He had me at hello. From the moment I took him out of the cage at the adoption center at PetSmart and he wrapped his front paws around my neck and snuggled his head under my chin, I knew he was my cat. What I didn’t know was that he was a one-woman cat, and I would be his woman.
At PetSmart his name was Jellybean, but that just didn’t seem to fit. I had gone cat shopping because I read an article that a solo cat might become depressed. I’d looked over at our cat, Molly, and assessed she was. What she needed was a beau! So Jellybean became Beau Brummett.
As it turned out, the two cats never really bonded, and truth be told, Beau bullied Molly a bit. But for 13 years they enjoyed one another’s company from a distance, established their own rules about whose couch was whose, and had a workable détente.
We had to let go of Beau three weeks ago, and I’m just now able to write about him. It’s been a heartbreaking loss, not just because I loved him, but because he loved me so completely and so unconditionally, and there was nothing I could do to save him. The third round of cancer was too much for all of us. He was only fourteen and a half so it seemed too soon to see him go, yet it was time.
This won’t be one of those tributes touting perfection, however. Beau’s biggest character flaw was that he was afraid of small children, possibly the victim of being carried around in a neck hold by a toddler before we adopted him. As a result, he was labeled “the mean cat” by all of our grandkids because if he couldn’t avoid them, he hissed at them. I know their parents wondered why we kept him around.
We did because of who he was the rest of time. Part Maine Coon, Beau came when called, was trainable, and loyal beyond description. He was the most excellent of cats in terms of his cat-like characteristics. Curious to a fault, he got shut up in the pantry more than once while checking out the supply of cat food. He would be the first to jump into an empty box and found Christmas boxes especially fascinating.
And he was a quick learner. Just one leap off the second-story deck in an attempt to catch a hummingbird and he decided not to do that again!
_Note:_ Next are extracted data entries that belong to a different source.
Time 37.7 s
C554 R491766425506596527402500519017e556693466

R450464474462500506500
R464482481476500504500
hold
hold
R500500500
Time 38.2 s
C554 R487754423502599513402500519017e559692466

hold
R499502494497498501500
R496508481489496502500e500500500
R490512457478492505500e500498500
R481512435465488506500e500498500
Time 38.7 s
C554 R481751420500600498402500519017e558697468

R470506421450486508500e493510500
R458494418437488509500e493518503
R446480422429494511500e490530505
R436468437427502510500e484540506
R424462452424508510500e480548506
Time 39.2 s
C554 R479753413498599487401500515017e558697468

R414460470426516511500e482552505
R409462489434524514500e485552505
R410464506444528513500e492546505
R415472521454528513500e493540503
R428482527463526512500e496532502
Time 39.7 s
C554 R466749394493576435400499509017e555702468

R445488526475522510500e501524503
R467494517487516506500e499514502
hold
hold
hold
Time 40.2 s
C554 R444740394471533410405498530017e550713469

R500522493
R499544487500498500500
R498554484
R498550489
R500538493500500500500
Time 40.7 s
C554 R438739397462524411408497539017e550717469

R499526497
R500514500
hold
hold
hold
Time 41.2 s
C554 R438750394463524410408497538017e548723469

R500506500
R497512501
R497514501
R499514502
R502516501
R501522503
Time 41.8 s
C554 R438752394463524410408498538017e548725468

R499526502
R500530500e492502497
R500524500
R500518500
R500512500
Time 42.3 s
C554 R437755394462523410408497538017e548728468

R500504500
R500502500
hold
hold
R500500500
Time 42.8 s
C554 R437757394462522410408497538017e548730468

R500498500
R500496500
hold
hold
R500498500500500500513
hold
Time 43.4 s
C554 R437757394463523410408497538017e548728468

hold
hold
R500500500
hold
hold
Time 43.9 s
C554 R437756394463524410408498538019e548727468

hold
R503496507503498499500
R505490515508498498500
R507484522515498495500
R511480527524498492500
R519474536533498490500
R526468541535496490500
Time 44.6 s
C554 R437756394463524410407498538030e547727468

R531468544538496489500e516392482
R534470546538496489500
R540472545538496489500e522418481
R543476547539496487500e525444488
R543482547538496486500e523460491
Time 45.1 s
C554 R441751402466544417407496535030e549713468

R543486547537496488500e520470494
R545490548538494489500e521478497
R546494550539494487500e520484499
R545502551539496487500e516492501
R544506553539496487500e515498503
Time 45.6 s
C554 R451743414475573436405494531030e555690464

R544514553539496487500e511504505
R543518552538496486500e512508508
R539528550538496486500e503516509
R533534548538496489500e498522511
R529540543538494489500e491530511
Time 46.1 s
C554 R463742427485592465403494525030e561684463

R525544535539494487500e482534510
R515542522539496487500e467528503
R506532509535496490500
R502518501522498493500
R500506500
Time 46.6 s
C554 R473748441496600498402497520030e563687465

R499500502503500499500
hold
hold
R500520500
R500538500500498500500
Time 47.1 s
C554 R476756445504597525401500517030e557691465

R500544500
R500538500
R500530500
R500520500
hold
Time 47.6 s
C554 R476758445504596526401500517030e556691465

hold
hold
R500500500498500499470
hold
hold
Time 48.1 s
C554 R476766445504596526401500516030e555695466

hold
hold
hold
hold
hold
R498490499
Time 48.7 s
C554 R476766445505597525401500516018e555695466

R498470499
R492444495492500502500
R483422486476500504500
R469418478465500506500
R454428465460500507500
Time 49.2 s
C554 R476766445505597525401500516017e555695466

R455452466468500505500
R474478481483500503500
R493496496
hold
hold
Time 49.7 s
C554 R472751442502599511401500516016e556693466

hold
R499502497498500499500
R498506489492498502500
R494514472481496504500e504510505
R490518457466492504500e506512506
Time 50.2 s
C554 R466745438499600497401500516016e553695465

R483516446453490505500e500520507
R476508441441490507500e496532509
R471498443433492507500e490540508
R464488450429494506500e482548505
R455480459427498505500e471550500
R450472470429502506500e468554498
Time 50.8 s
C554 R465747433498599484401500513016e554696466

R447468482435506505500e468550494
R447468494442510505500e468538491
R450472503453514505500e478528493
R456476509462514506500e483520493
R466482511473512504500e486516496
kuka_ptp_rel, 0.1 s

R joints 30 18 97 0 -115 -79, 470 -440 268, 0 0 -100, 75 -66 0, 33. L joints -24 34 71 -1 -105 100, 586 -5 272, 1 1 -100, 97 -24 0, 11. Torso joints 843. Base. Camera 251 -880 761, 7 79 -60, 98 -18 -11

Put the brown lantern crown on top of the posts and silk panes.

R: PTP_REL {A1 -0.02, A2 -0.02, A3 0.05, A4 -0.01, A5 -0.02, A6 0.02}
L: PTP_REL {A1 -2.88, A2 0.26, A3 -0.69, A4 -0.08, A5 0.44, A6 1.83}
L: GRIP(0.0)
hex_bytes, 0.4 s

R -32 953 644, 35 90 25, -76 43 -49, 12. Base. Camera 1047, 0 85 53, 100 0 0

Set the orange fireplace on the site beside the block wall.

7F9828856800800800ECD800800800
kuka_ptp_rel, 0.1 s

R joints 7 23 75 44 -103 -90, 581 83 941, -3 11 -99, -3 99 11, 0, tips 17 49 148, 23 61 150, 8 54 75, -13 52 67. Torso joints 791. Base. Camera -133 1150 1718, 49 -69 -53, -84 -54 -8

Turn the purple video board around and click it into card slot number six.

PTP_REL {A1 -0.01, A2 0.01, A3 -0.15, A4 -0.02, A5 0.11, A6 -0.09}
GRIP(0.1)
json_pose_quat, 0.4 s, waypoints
He was the most affectionate animal I’ve ever been around. Often he would come up to me and put his front paws on my legs, look up at me with those big golden eyes, and want me to pick him up. I was putty in his paws, so most of the time when I was home he was in my arms, perched over my shoulder, or on my lap—even when I was at the computer.
We had two official snuggle times, right before my husband Jim and I went to sleep and first thing in the morning. He never missed one of them, and usually waited in the hallway from about 9:30 PM on to remind me it was time to go snuggle. Any wonder my arms have felt achingly empty? (Jim reminds me that he is willing to snuggle any time, but apologizes for not being fuzzy enough!)
I don’t know what else to say. I miss him. It hurts. I’ve always been sensitive to the grief people feel when losing a pet, but will be even more so now. I don’t want to compare this in any way to the deeper grief of losing a family member or close friend, but I did lose a close and loving companion. No doubt about it.
I’ve cried my way through three PetSmarts and the Humane Society where I went just to visit the cats. I don’t know why. There isn’t a cat alive who could replace Beau, and I know that. Besides it’s too soon to even try to love another cat. Somehow I just had to look.
And while Molly won’t snuggle (please! she just can’t be bothered) her “personal assistant” purr-sonality has her following me all over the house, and she is blossoming now that the whole house is hers. We love her, too, and she deserves to be queen for a while.
When I was praying over Beau for healing, and yes I did, I heard the Lord remind me, “The Lord gives and the Lord takes away. Blessed be the name of the Lord.” To comfort me in my grief, He’s whispered, “Think of what a great gift he was to you, not what a great loss you feel now.” OK, Lord, I’ll try. But he was my buddy. My Beau.
To those readers who think they don’t like cats, may I say it’s just like any other bias. Get to know just one well, and you will change your opinion.